SECONDARY OBJECTIVES:
I. To assess the six-month intra-cranial progression-free survival (PFS) of sorafenib when
administered in combination with SRS to patients with 1-4 metastatic brain tumors. PFS is
defined as the time to intra-cranial tumor progression or death.
II. To assess the six-month overall survival (OS) of sorafenib when administered in
combination with SRS to patients with 1-4 metastatic brain tumors.
III. To compare results to patients who are treated with SRS alone (concurrent controls).

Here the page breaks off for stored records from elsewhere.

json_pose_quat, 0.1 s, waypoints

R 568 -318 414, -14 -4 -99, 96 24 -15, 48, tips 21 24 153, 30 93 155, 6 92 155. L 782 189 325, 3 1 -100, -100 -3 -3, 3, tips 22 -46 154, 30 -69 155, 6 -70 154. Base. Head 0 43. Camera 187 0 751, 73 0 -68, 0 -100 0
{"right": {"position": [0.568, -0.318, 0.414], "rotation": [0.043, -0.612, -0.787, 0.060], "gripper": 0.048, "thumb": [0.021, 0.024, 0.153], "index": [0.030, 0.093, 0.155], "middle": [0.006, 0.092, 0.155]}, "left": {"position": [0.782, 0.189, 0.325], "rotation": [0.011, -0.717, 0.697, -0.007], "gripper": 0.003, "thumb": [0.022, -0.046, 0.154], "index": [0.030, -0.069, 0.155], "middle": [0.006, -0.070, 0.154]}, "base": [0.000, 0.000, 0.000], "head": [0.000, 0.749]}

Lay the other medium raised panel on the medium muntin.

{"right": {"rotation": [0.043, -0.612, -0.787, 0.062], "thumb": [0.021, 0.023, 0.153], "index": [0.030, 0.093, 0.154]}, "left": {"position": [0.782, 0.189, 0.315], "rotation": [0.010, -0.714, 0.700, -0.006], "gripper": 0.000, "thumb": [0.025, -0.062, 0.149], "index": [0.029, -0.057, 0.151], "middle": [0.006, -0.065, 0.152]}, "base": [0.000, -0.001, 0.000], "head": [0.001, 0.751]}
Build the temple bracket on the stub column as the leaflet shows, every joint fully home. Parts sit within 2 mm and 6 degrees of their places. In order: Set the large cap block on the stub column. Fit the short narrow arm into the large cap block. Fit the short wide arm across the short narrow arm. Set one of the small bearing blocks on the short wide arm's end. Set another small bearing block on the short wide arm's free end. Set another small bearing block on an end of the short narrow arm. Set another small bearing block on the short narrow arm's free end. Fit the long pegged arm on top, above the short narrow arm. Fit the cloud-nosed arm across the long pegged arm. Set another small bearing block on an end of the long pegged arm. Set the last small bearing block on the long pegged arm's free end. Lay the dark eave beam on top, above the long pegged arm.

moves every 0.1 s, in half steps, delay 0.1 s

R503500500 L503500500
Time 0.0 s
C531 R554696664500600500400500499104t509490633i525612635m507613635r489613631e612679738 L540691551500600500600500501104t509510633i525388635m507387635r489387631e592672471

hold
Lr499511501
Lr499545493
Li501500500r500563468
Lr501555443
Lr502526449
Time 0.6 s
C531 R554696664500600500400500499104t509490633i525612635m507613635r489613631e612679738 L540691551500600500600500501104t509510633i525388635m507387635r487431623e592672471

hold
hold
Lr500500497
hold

OUTLINE: This is a dose-escalation study of sorafenib tosylate.
Patients receive oral (PO) sorafenib tosylate once daily and undergo SRS 5-7 days later.
Treatment with sorafenib continues for 2 weeks after SRS in the absence of disease
progression or unacceptable toxicity.
After completion of study treatment, patients are followed up at 8, 26, and 52 weeks.